Standing out for me were the car spots, like the one with the crashes, and all the ads with people saying really incredibly stupid things. Wow, that made for an absolutely hilarious good time and certainly did a lot to raise the public’s attitude about our profession.
Okay, on to the ads.
There were three commercials for Hyundai, one of which was exciting visually (brightly colored vehicles going impossibly fast) and aurally (Smashing Pumpkins on the soundtrack). The commercial invited viewers to edityourown.com although that site takes so long to load that I’m certain it drives people away. Another was a well-produced montage of rival auto makers shouting “Hyundai?!” as they read about some award the Korean manufacturer had received. The ad was well-produced but insipid. Their last one was meant to be comforting and humanistic, I guess, but instead was just a downer as it condescendingly says “buy a Hyundai and if you lose your income we’ll let you bring it back” or words to that effect. Tell you what, why don’t I just keep my current car and then none of us will have a problem. Besides, since everyone was paying $100,000 a second to run their spots, I don’t have a lot of faith in their fiscal judgment.
Slam-bang excitement as Jason Statham is on the run through several decades and many other makes of cars until the Audi A6 sedan comes through for him. Big production, superb direction, crisp editing and dynamite audio. Plus, it made me want to go test drive the car. Hey, a commercial that actually achieved a change in the audience. The work of Venables Bell & Partners in San Francisco, this one is worth repeated plays.
PepsiCo’s Frito-Lay division launched two commercials, one very funny, the other very, um, what’s the word I’m searching for here. . . oh, I know: stupid. The good one had the crunch of the product altering people, places and things until the predictable ending where the product user/abuser got his comeuppance.
Conan O’Brien starred as himself as he considered doing a commercial that his agent claims will only be seen in Sweden. We see the horrible spot, as do his fans, and O’Brien is openly ridiculed. The commercial was supposedly about beer, but I don’t see how.
It’s difficult to believe that the Richards Group was responsible for this drivel involving Mr. Potato Head in one spot and some astronauts in another. Hey, I like tires and tread and cornering and traction. If you tell me stuff about that, I’ll pay attention. I positively do not purchase tires because of Mr. Potato Head or space travel. These are truly bad commercials. Although the outer space one did have “Jump Around” by House of Pain as the music track.

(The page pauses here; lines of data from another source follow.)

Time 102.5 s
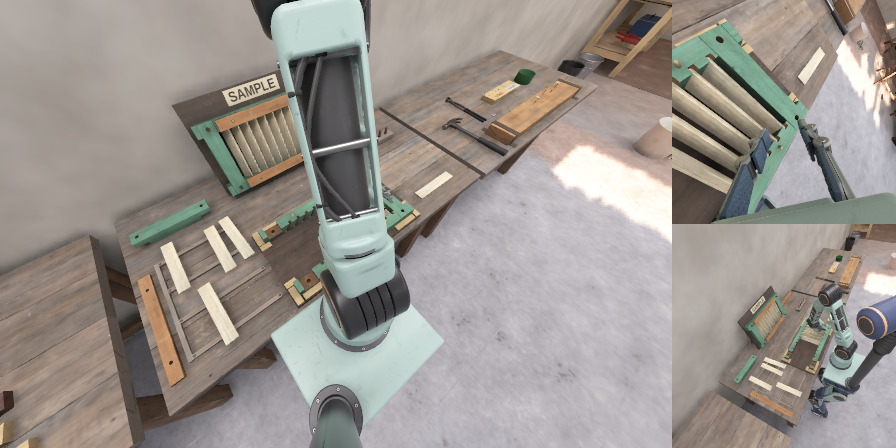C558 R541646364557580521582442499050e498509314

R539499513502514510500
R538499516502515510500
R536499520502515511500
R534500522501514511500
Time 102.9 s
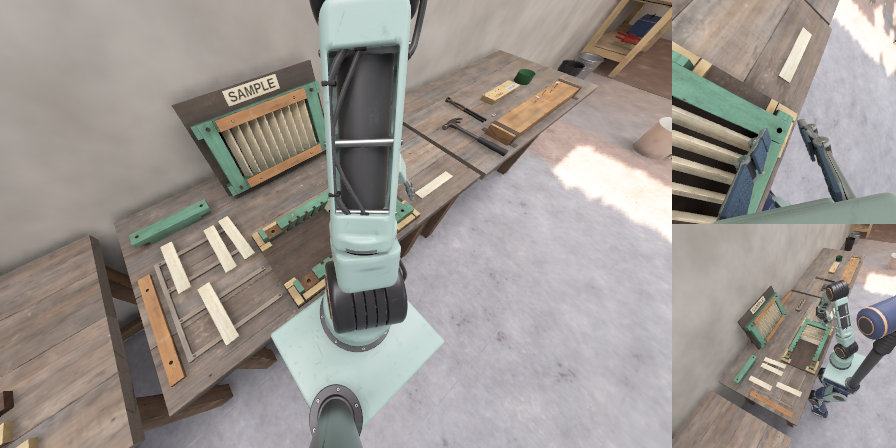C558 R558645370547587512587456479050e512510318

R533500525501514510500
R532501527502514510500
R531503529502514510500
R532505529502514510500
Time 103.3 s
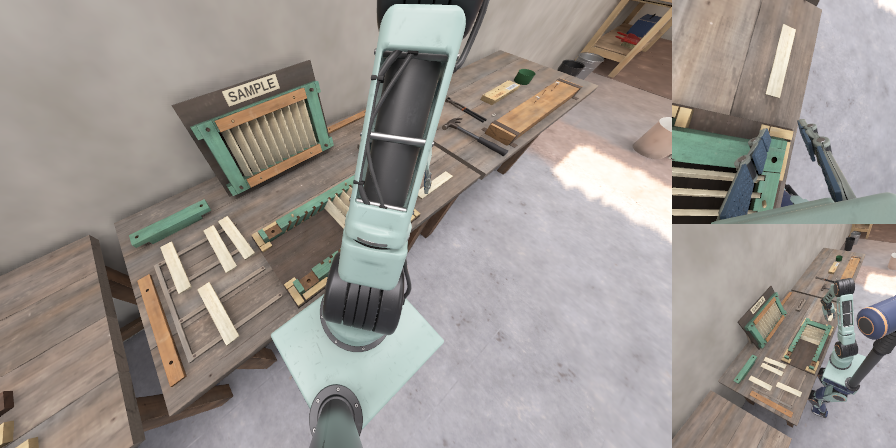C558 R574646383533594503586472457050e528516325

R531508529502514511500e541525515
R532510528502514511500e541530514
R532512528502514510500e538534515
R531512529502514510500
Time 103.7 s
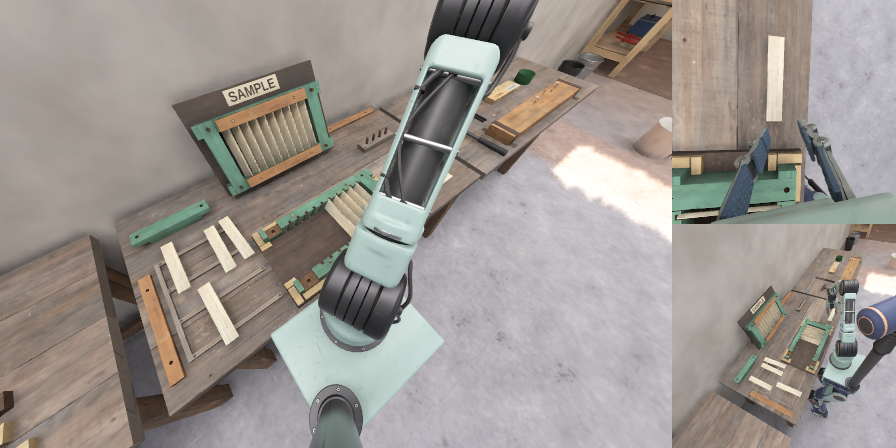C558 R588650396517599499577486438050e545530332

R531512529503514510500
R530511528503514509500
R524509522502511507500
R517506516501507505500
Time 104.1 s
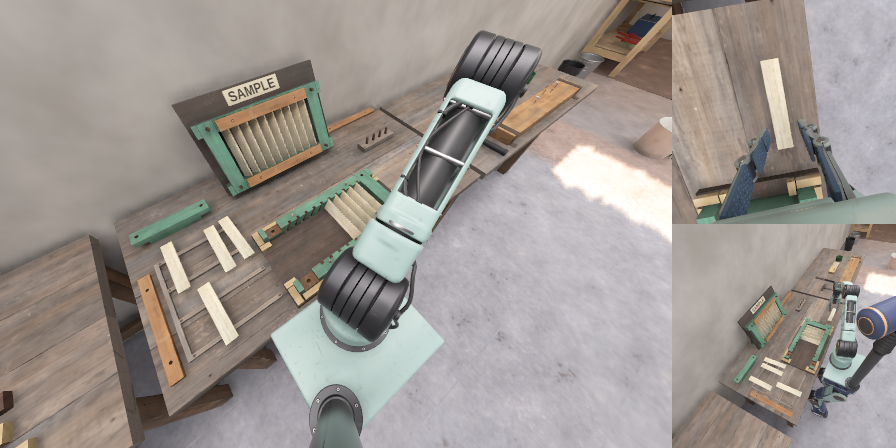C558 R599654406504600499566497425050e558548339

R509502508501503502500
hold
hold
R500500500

Retro-Cool sounds, man.
Monster.com and their competitor
The Monster.com ad made me laugh out loud and I hadn’t even gotten to the tequila yet. With an operatic aria on the soundtrack, the camera lovingly moves through a nice office with a moose head on the wall. Then it keeps on going to show the cubicle next door where the rest of the moose has its business end right in the face of the chair moistener assigned to that desk. Yup, time to post your resume on Monster, dude. Later in the program, competitor Careerbuilder.com vomited up an ad that was mindless in the extreme, with the same lines repeating ad nauseam. Hard to fathom how the once-great Wieden & Kennedy could be responsible for this reprehensible piece of dreck. Unless, of course, Careerbuilder is for people whose sole attribute is being able to say “Would you like fries with that?”
Here’s a mini-epic of a guy who oozes confidence and success but who quakes at the thought of negotiating to buy a car. The facts provided by Cars.com are the cure for this problem. Nice spot, nicely done. DDB Chicago done good with this one.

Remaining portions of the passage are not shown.